Il y avait un juge dans une certaine ville qui ne craignait Dieu ni ne respectait aucun être humain. Et une veuve de cette ville venait le voir et lui disait : « Rendez-moi une décision juste contre mon adversaire. » Pendant longtemps, le juge n'a pas voulu, mais il a fini par penser : « S'il est vrai que je ne crains pas Dieu ni ne respecte aucun être humain, car cette veuve ne cesse de me déranger, je lui rendrai une juste décision de peur qu'elle ne vienne enfin me frapper.

J'ai lu quelque part qu'à l'époque de Jésus, les juges tenaient les audiences sous des tentes, ce qui suggère qu'ils voyageaient d'un endroit à l'autre. De plus, ils ont choisi leur propre agenda, en sélectionnant les affaires à entendre. Les personnes intéressées par l'examen de leur dossier soudoyaient souvent l'assistant du juge pour que l'audition de leurs demandes soit programmée avant les autres.

Deux facteurs conspiraient contre la veuve : le juge ne craignait pas Dieu et il n'avait de respect pour aucun être humain. Ce qui signifie qu'il n'a reconnu aucune autre marque de justice que la sienne. Et pourtant, la veuve n'était pas découragée. Elle importunait le juge pour la justice, et pas seulement sa marque de justice mais la juste marque de justice, celle que l'humanité attend de Justitia aux yeux bandés. Au début, le juge a résisté mais s'est finalement senti gêné par la persistance de la veuve à lui donner ce qu'elle voulait.

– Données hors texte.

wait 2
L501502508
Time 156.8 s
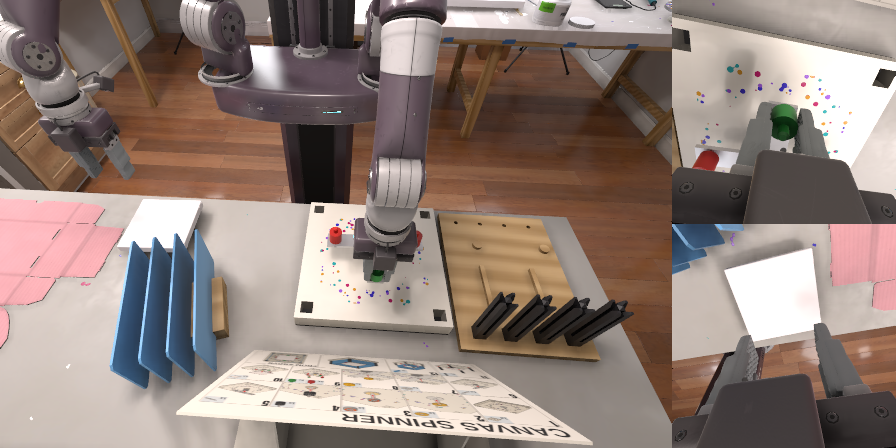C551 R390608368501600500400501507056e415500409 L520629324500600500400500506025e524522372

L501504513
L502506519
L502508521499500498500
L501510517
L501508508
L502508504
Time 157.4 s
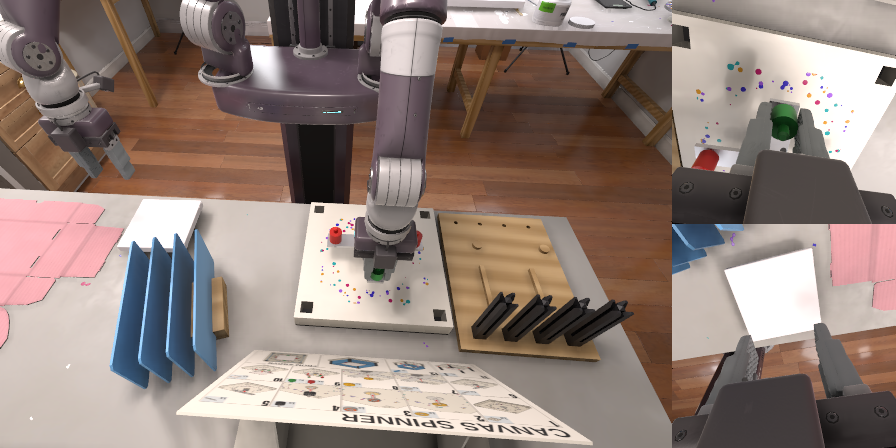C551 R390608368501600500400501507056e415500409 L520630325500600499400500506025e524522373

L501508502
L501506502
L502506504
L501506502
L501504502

En tant que juge, j'ai rencontré une personnalité similaire, également une veuve, qui gagnait sa vie comme blanchisseuse. Tous les jours, elle me harcelait à l'entrée de l'église, plaidant pour son fils (un laveur de voitures) qui faisait face à une affaire de traite d'êtres humains (proxénétisme). Quoi qu'il en soit de la culpabilité de son garçon, j'admirais sa sollicitude maternelle. Il me semblait que sa persévérance avait atteint des proportions bibliques, et j'ai joué le rôle du juge injuste, non pas dans son attitude envers Dieu et l'homme, mais en rendant ce que je pensais être une décision juste.

En fait, à travers la parabole, Jésus a essayé de transmettre la nécessité de prier inlassablement, en soulignant que si l'on pouvait obtenir une audience d'un homme aussi méchant et déshonorant que le juge injuste, combien plus pourrait-on obtenir une audience avec Dieu, un homme aimant Père qui s'occupe de ses enfants.

Lorsque l'épouse et moi avons visité les musées du Vatican, nous avons vu dans l'une des salles consacrées aux œuvres de Raphaël un tableau intitulé Justice, représentant la figure habituelle d'une femme, cette fois sans bandeau, tenant une épée. Mais au lieu d'une balance, son autre main repose sur le cou d'une autruche. Personne ne sait pourquoi. Peut-être que l'autruche symbolise aussi la justice, et la dame garde sa main sur son cou pour empêcher l'oiseau d'enterrer sa tête et d'échouer dans son évaluation des faits.

Ou peut-être Raphaël a-t-il inclus l'autruche pour suggérer le rôle de l'imagination dans la dispensation de la justice. Peser les preuves, oui, mais en même temps faire preuve de créativité dans la résolution du conflit pour parvenir à une décision vraiment significative car la loi peut devenir l'ennemi de la justice. Et cela exigerait non plus des parties importunant le juge pour la justice mais du juge importunant les cieux pour la sagesse.